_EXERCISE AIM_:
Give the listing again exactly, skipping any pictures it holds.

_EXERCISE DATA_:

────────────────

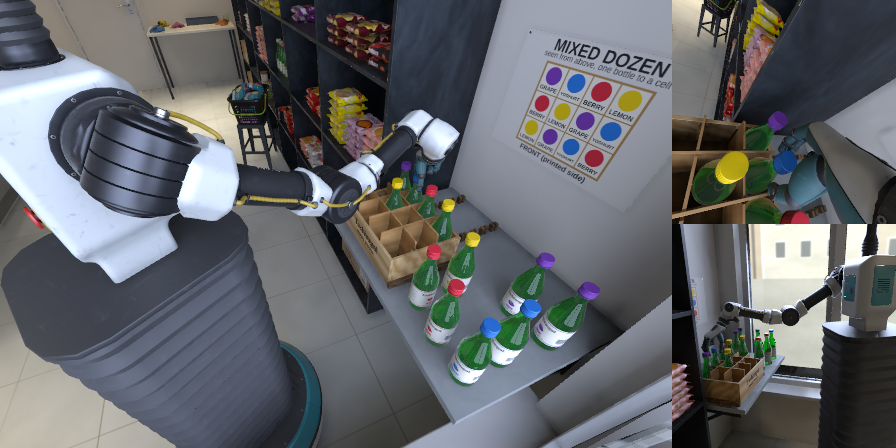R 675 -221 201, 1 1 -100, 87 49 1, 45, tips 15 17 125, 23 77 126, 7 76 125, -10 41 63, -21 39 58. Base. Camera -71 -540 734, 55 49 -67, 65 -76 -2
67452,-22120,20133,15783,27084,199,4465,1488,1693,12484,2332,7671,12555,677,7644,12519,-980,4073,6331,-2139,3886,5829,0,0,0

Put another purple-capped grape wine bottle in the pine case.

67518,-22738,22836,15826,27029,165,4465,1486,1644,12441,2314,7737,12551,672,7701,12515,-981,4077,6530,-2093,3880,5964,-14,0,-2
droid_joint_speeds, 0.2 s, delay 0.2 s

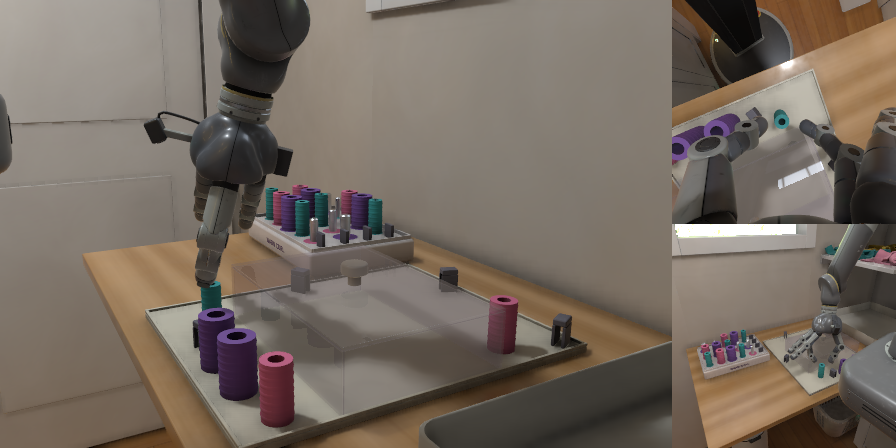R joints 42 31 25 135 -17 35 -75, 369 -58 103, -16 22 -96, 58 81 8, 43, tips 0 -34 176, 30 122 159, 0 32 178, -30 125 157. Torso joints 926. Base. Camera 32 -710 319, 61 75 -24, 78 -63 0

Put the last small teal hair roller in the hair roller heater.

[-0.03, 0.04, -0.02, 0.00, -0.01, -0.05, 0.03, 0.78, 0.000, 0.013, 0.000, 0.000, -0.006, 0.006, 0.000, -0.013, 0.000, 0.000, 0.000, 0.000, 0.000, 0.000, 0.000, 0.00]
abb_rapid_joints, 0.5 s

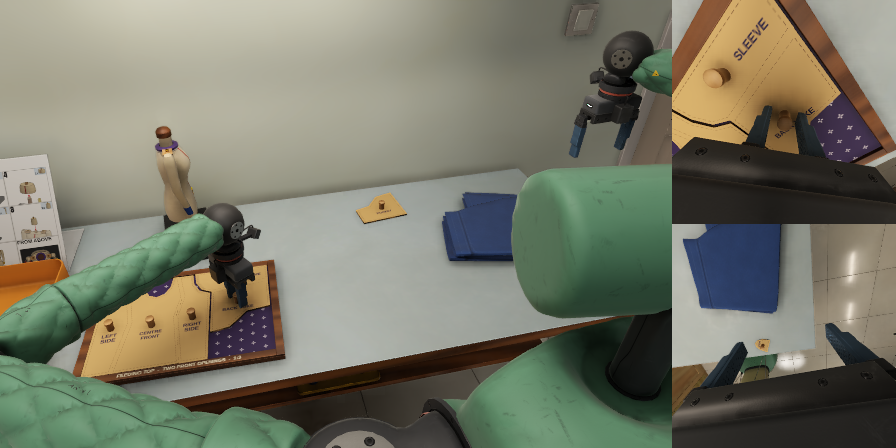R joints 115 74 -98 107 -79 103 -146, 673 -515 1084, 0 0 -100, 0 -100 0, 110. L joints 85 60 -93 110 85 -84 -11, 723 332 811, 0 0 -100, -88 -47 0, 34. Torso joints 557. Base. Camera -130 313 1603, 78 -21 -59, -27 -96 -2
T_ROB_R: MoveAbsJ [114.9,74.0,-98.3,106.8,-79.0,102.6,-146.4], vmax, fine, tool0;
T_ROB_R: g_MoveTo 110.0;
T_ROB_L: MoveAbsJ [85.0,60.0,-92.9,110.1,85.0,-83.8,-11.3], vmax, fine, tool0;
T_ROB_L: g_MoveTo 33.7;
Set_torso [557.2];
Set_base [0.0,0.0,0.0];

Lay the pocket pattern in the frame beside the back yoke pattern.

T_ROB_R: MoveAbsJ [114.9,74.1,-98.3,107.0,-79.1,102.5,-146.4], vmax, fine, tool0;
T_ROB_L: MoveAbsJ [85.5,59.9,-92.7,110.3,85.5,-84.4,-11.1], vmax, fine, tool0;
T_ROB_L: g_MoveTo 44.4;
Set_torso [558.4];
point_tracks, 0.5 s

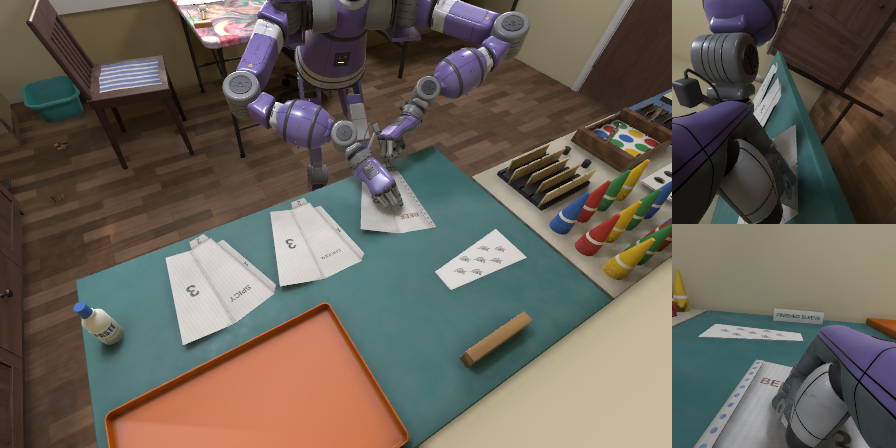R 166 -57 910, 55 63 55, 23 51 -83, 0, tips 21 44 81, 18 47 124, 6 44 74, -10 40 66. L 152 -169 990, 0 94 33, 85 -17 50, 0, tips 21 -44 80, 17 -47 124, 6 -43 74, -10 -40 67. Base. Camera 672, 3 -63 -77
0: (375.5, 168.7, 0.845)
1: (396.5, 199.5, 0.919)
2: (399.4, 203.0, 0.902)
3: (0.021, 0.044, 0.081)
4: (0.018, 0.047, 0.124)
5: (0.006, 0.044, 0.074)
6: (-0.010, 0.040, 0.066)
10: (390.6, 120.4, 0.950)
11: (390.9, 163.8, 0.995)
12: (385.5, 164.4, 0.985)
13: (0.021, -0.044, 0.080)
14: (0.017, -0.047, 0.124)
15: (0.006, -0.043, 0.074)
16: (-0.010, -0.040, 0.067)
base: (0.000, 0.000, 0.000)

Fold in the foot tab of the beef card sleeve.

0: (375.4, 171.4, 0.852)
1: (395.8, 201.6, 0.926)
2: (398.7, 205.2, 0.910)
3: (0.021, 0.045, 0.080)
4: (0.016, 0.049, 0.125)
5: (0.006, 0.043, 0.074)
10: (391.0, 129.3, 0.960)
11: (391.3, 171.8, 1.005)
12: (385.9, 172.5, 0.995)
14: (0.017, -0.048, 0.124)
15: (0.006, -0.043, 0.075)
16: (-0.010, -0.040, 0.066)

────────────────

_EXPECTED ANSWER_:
R 675 -221 201, 1 1 -100, 87 49 1, 45, tips 15 17 125, 23 77 126, 7 76 125, -10 41 63, -21 39 58. Base. Camera -71 -540 734, 55 49 -67, 65 -76 -2
67452,-22120,20133,15783,27084,199,4465,1488,1693,12484,2332,7671,12555,677,7644,12519,-980,4073,6331,-2139,3886,5829,0,0,0

Put another purple-capped grape wine bottle in the pine case.

67518,-22738,22836,15826,27029,165,4465,1486,1644,12441,2314,7737,12551,672,7701,12515,-981,4077,6530,-2093,3880,5964,-14,0,-2
droid_joint_speeds, 0.2 s, delay 0.2 s

R joints 42 31 25 135 -17 35 -75, 369 -58 103, -16 22 -96, 58 81 8, 43, tips 0 -34 176, 30 122 159, 0 32 178, -30 125 157. Torso joints 926. Base. Camera 32 -710 319, 61 75 -24, 78 -63 0

Put the last small teal hair roller in the hair roller heater.

[-0.03, 0.04, -0.02, 0.00, -0.01, -0.05, 0.03, 0.78, 0.000, 0.013, 0.000, 0.000, -0.006, 0.006, 0.000, -0.013, 0.000, 0.000, 0.000, 0.000, 0.000, 0.000, 0.000, 0.00]
abb_rapid_joints, 0.5 s

R joints 115 74 -98 107 -79 103 -146, 673 -515 1084, 0 0 -100, 0 -100 0, 110. L joints 85 60 -93 110 85 -84 -11, 723 332 811, 0 0 -100, -88 -47 0, 34. Torso joints 557. Base. Camera -130 313 1603, 78 -21 -59, -27 -96 -2
T_ROB_R: MoveAbsJ [114.9,74.0,-98.3,106.8,-79.0,102.6,-146.4], vmax, fine, tool0;
T_ROB_R: g_MoveTo 110.0;
T_ROB_L: MoveAbsJ [85.0,60.0,-92.9,110.1,85.0,-83.8,-11.3], vmax, fine, tool0;
T_ROB_L: g_MoveTo 33.7;
Set_torso [557.2];
Set_base [0.0,0.0,0.0];

Lay the pocket pattern in the frame beside the back yoke pattern.

T_ROB_R: MoveAbsJ [114.9,74.1,-98.3,107.0,-79.1,102.5,-146.4], vmax, fine, tool0;
T_ROB_L: MoveAbsJ [85.5,59.9,-92.7,110.3,85.5,-84.4,-11.1], vmax, fine, tool0;
T_ROB_L: g_MoveTo 44.4;
Set_torso [558.4];
point_tracks, 0.5 s

R 166 -57 910, 55 63 55, 23 51 -83, 0, tips 21 44 81, 18 47 124, 6 44 74, -10 40 66. L 152 -169 990, 0 94 33, 85 -17 50, 0, tips 21 -44 80, 17 -47 124, 6 -43 74, -10 -40 67. Base. Camera 672, 3 -63 -77
0: (375.5, 168.7, 0.845)
1: (396.5, 199.5, 0.919)
2: (399.4, 203.0, 0.902)
3: (0.021, 0.044, 0.081)
4: (0.018, 0.047, 0.124)
5: (0.006, 0.044, 0.074)
6: (-0.010, 0.040, 0.066)
10: (390.6, 120.4, 0.950)
11: (390.9, 163.8, 0.995)
12: (385.5, 164.4, 0.985)
13: (0.021, -0.044, 0.080)
14: (0.017, -0.047, 0.124)
15: (0.006, -0.043, 0.074)
16: (-0.010, -0.040, 0.067)
base: (0.000, 0.000, 0.000)

Fold in the foot tab of the beef card sleeve.

0: (375.4, 171.4, 0.852)
1: (395.8, 201.6, 0.926)
2: (398.7, 205.2, 0.910)
3: (0.021, 0.045, 0.080)
4: (0.016, 0.049, 0.125)
5: (0.006, 0.043, 0.074)
10: (391.0, 129.3, 0.960)
11: (391.3, 171.8, 1.005)
12: (385.9, 172.5, 0.995)
14: (0.017, -0.048, 0.124)
15: (0.006, -0.043, 0.075)
16: (-0.010, -0.040, 0.066)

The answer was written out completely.